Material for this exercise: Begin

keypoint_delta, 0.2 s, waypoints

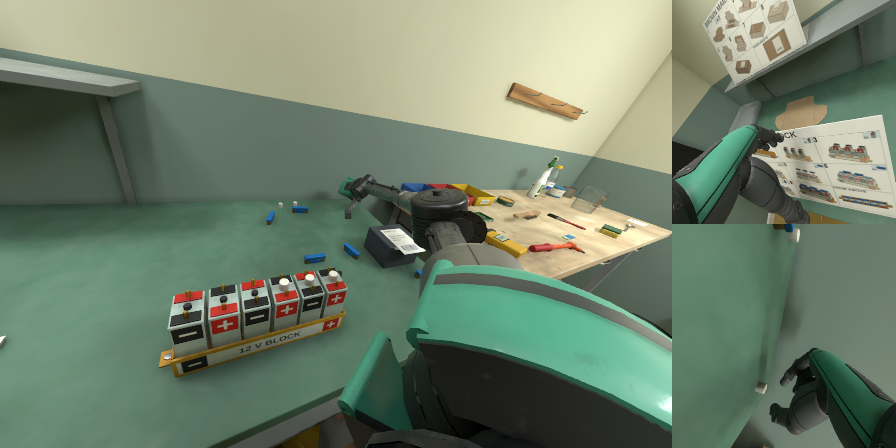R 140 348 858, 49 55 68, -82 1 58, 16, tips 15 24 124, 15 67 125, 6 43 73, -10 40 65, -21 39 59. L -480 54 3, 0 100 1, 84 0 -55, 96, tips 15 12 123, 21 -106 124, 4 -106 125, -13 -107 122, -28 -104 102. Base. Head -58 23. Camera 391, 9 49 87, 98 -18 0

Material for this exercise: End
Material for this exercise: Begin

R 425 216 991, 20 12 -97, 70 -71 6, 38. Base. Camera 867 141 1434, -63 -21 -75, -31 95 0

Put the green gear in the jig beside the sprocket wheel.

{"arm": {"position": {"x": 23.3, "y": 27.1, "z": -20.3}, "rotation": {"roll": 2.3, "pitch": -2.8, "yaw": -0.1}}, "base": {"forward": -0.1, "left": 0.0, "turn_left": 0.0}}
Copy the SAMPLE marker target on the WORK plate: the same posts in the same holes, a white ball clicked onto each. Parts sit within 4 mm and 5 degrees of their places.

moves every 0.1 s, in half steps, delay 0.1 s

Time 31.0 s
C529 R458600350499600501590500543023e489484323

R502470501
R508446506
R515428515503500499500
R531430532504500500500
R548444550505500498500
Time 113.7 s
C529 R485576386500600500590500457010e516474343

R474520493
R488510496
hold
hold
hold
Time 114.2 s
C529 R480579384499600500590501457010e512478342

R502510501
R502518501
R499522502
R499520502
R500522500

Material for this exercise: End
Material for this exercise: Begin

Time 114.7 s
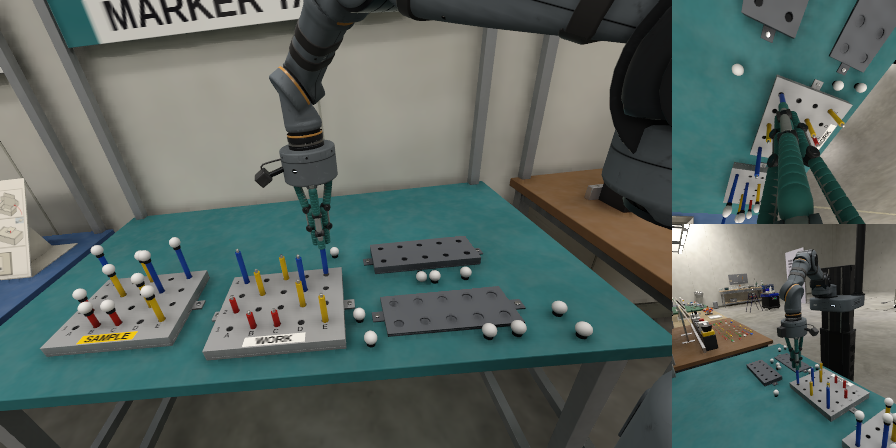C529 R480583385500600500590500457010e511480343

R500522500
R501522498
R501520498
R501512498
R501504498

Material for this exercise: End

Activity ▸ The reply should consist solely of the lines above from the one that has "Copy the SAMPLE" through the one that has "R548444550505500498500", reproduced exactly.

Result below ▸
Copy the SAMPLE marker target on the WORK plate: the same posts in the same holes, a white ball clicked onto each. Parts sit within 4 mm and 5 degrees of their places.

moves every 0.1 s, in half steps, delay 0.1 s

Time 31.0 s
C529 R458600350499600501590500543023e489484323

R502470501
R508446506
R515428515503500499500
R531430532504500500500
R548444550505500498500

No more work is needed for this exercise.